Reputation: 3020
I would like to use dplyr to select certain columns that match to a string vector.
one <- seq(1:10)
two <- rnorm(10)
three <- runif(10, 1, 2)
four <- -10:-1
df <- data.frame(one, two, three, four)
vars <- c('on', 'thr')
I want to select only the columns in df whose titles start with'on' or 'thr':
dplyr::select_(df, starts_with(vars))
However, the above is not working.
Upvotes: 4
Views: 16529
Reputation: 546
Here is a solution using starts_with
:
df %>%
select(map(c('on', 'thr'),
starts_with,
vars = colnames(.)) %>%
unlist())
Basically, the idea is to apply the starts_with
function to the vector of names by using map
.
But to get it to work, one must add the argument vars
(the list of colnames), and then unlist the result of map
to get the vector of positions.
This solution expands the one of Chrisss to the case where there are several matches for at least one entry.
Upvotes: 1
Reputation: 1731
Presumably you know in advance, because you're coding it in, what column name matches you want, so you could use
select(starts_with("on"), starts_with("thr"))

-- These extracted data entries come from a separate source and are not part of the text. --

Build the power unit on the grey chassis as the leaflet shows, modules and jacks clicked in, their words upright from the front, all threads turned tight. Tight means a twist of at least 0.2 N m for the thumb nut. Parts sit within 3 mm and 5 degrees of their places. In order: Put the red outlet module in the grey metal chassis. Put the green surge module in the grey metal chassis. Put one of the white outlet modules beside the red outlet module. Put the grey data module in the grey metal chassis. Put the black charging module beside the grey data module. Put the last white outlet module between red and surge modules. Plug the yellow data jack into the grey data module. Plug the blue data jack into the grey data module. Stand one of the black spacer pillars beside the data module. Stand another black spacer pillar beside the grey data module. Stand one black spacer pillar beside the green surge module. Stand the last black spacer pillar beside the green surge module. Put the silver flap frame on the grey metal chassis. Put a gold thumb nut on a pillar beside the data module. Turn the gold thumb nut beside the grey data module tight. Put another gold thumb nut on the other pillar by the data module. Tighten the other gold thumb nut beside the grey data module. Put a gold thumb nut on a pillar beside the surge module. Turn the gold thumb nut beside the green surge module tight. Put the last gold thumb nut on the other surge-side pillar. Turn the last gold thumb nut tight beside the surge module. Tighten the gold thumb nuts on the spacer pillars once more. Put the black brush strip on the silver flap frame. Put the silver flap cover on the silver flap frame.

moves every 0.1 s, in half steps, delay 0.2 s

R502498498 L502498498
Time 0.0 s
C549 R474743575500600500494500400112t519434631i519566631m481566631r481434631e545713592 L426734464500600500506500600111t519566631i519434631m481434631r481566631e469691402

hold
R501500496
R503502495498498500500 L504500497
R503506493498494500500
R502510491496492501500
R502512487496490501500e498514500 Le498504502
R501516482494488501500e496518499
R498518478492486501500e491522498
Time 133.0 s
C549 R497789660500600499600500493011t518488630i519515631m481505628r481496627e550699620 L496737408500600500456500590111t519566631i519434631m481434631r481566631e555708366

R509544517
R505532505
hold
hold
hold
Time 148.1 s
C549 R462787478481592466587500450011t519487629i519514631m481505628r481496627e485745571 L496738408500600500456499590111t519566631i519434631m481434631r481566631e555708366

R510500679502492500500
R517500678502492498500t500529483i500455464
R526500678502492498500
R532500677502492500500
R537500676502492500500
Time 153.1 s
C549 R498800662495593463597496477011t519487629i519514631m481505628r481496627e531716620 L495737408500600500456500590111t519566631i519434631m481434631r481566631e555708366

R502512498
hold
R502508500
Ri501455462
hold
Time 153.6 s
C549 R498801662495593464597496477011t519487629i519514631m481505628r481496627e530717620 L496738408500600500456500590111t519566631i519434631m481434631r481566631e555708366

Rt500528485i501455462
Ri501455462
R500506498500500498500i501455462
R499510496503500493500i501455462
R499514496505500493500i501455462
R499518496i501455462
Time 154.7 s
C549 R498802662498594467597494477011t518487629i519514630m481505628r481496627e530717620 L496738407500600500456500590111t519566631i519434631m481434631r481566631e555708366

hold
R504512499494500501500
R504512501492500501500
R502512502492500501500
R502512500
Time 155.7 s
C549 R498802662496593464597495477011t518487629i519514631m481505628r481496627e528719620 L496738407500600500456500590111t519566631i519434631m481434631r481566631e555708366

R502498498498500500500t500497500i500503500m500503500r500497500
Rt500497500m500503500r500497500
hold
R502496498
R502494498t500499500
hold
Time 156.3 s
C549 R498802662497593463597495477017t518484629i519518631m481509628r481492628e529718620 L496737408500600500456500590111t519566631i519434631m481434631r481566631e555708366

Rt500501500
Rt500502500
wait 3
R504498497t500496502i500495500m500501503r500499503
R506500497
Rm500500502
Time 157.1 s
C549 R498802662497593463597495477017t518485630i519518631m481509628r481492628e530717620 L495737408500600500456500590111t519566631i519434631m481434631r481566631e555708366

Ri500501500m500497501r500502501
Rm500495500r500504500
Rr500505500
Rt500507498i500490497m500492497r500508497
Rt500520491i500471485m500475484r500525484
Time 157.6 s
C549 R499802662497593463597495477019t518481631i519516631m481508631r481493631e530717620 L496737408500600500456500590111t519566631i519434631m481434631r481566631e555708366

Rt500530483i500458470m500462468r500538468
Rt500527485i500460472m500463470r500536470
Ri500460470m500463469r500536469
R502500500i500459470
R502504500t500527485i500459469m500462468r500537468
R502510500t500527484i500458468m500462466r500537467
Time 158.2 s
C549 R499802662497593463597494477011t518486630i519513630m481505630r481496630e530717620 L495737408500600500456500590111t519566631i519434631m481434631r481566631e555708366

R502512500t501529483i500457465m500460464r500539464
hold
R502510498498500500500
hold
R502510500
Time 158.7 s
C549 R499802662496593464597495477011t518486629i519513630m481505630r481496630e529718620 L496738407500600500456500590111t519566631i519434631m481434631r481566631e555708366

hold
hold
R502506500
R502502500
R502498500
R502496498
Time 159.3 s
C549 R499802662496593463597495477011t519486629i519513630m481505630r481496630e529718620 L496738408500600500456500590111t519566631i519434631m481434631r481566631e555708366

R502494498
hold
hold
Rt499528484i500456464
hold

Ah, I see Tony Ladson essentiall suggested this already. Depending on your exact use case, though, I don't see a need to get them from a vector.
Upvotes: 4
Reputation: 57686
The various selection helper functions in dplyr are meant to take only a single character string for matching. You can get around this by combining your strings into one regular expression and using matches
:
vars <- paste0("^(", paste(vars, collapse="|"), ")")
select(df, matches(vars))
Upvotes: 6